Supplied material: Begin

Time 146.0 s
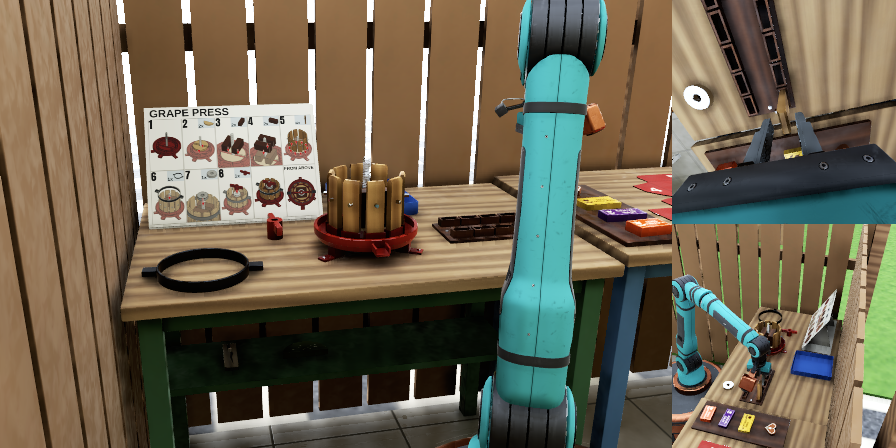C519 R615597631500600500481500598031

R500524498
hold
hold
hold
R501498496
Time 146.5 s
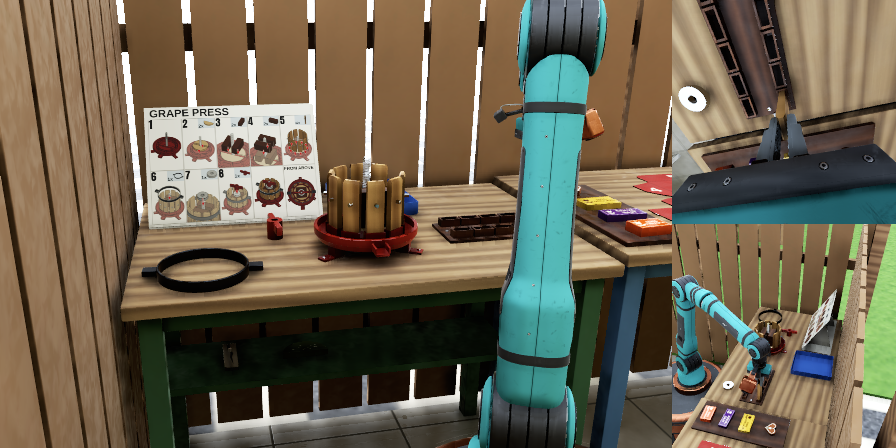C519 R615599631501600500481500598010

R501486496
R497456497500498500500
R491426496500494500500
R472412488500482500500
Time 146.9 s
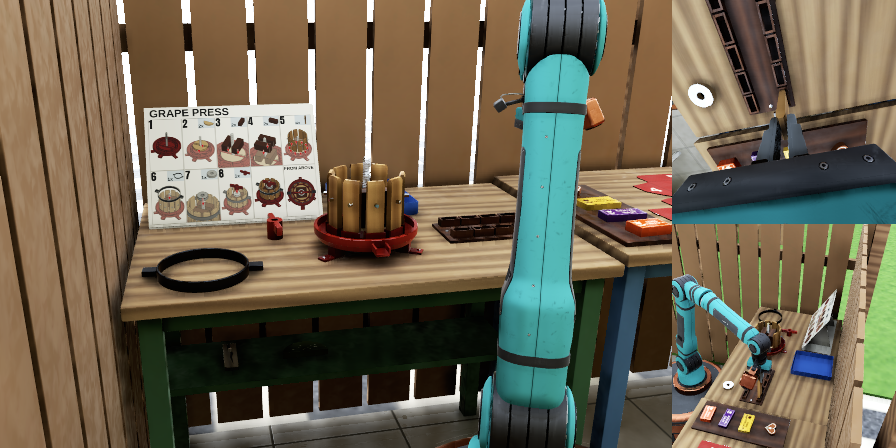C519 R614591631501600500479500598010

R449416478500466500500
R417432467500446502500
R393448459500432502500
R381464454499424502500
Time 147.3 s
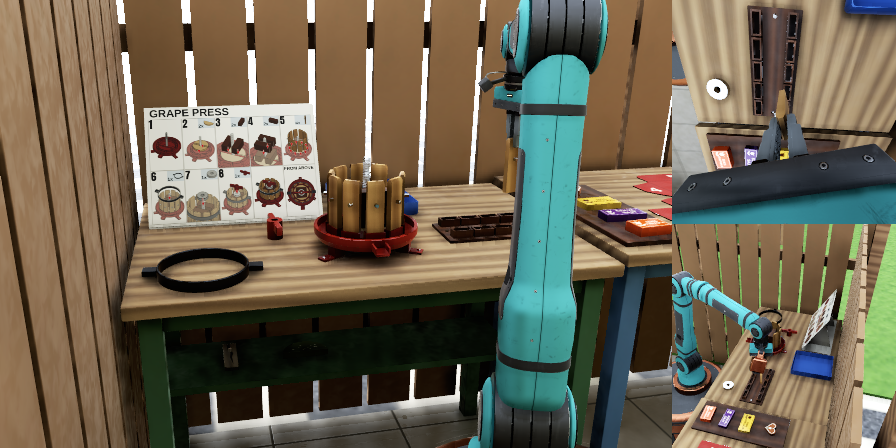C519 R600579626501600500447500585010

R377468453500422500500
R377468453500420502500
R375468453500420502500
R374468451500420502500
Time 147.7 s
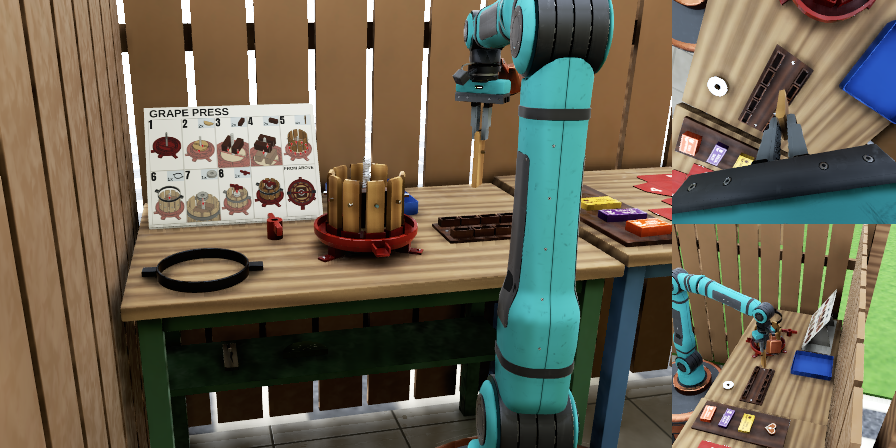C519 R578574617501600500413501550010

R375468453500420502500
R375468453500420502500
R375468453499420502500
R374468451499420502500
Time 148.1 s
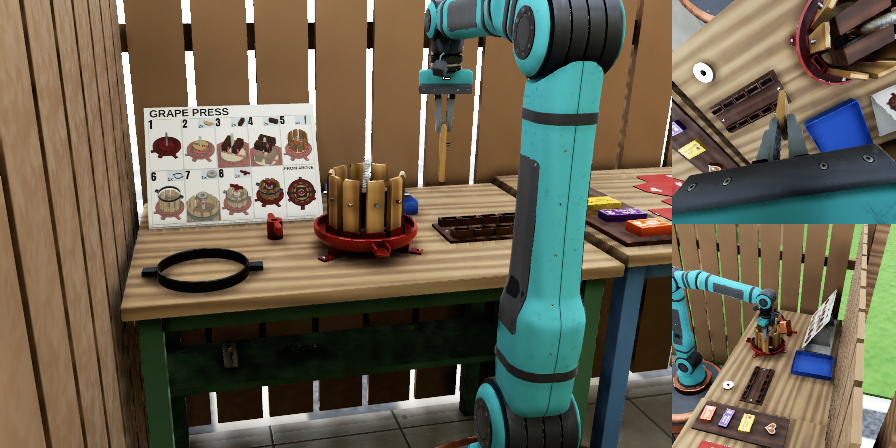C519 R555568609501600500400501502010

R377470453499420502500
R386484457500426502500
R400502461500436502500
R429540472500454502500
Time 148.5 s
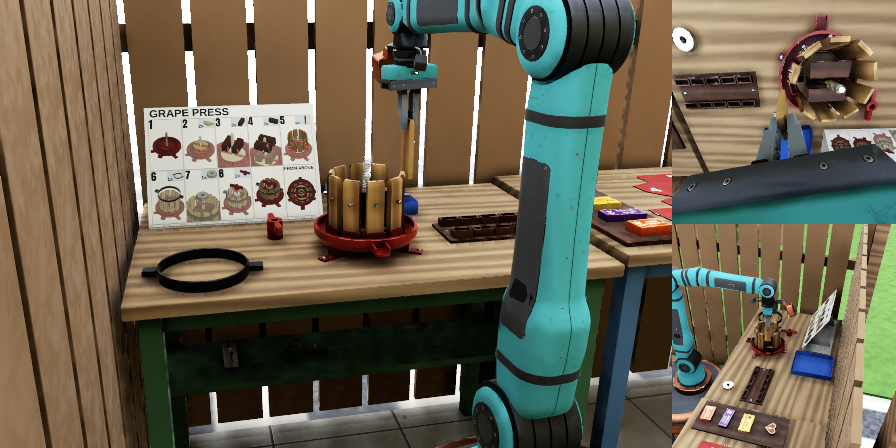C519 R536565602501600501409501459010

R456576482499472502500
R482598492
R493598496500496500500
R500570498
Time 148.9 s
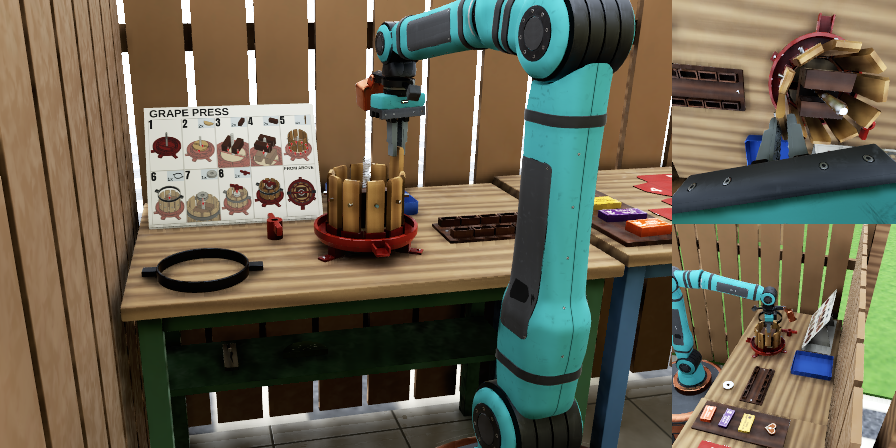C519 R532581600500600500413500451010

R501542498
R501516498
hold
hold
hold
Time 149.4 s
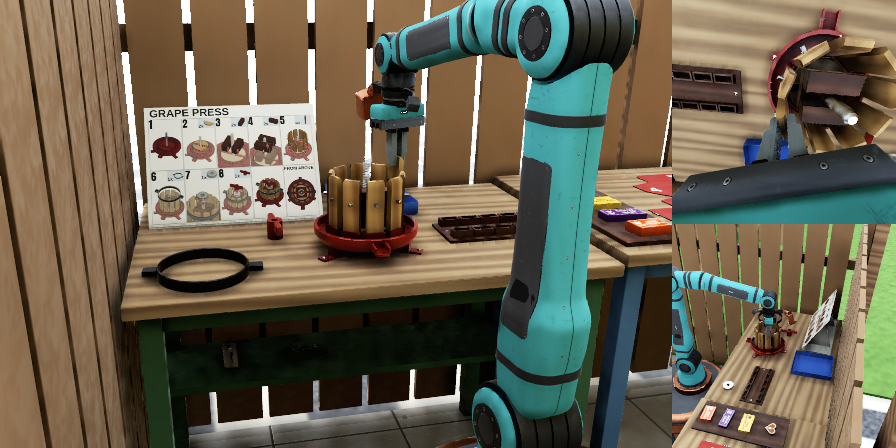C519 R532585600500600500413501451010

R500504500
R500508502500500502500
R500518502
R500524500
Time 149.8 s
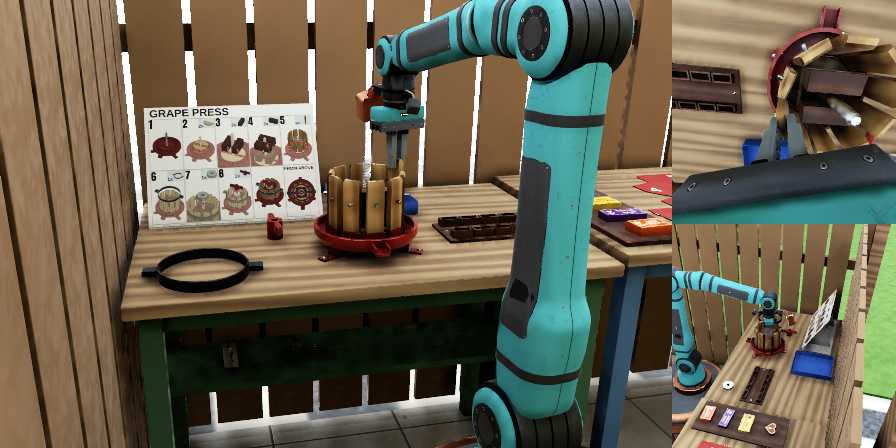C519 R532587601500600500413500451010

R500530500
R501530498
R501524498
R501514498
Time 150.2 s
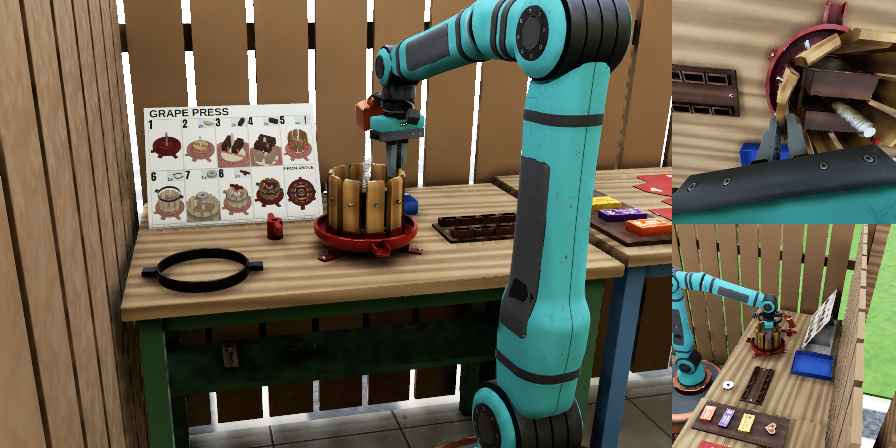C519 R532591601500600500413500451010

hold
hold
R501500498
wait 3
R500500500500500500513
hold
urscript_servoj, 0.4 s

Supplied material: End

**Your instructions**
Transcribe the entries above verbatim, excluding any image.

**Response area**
Time 146.0 s
C519 R615597631500600500481500598031

R500524498
hold
hold
hold
R501498496
Time 146.5 s
C519 R615599631501600500481500598010

R501486496
R497456497500498500500
R491426496500494500500
R472412488500482500500
Time 146.9 s
C519 R614591631501600500479500598010

R449416478500466500500
R417432467500446502500
R393448459500432502500
R381464454499424502500
Time 147.3 s
C519 R600579626501600500447500585010

R377468453500422500500
R377468453500420502500
R375468453500420502500
R374468451500420502500
Time 147.7 s
C519 R578574617501600500413501550010

R375468453500420502500
R375468453500420502500
R375468453499420502500
R374468451499420502500
Time 148.1 s
C519 R555568609501600500400501502010

R377470453499420502500
R386484457500426502500
R400502461500436502500
R429540472500454502500
Time 148.5 s
C519 R536565602501600501409501459010

R456576482499472502500
R482598492
R493598496500496500500
R500570498
Time 148.9 s
C519 R532581600500600500413500451010

R501542498
R501516498
hold
hold
hold
Time 149.4 s
C519 R532585600500600500413501451010

R500504500
R500508502500500502500
R500518502
R500524500
Time 149.8 s
C519 R532587601500600500413500451010

R500530500
R501530498
R501524498
R501514498
Time 150.2 s
C519 R532591601500600500413500451010

hold
hold
R501500498
wait 3
R500500500500500500513
hold
urscript_servoj, 0.4 s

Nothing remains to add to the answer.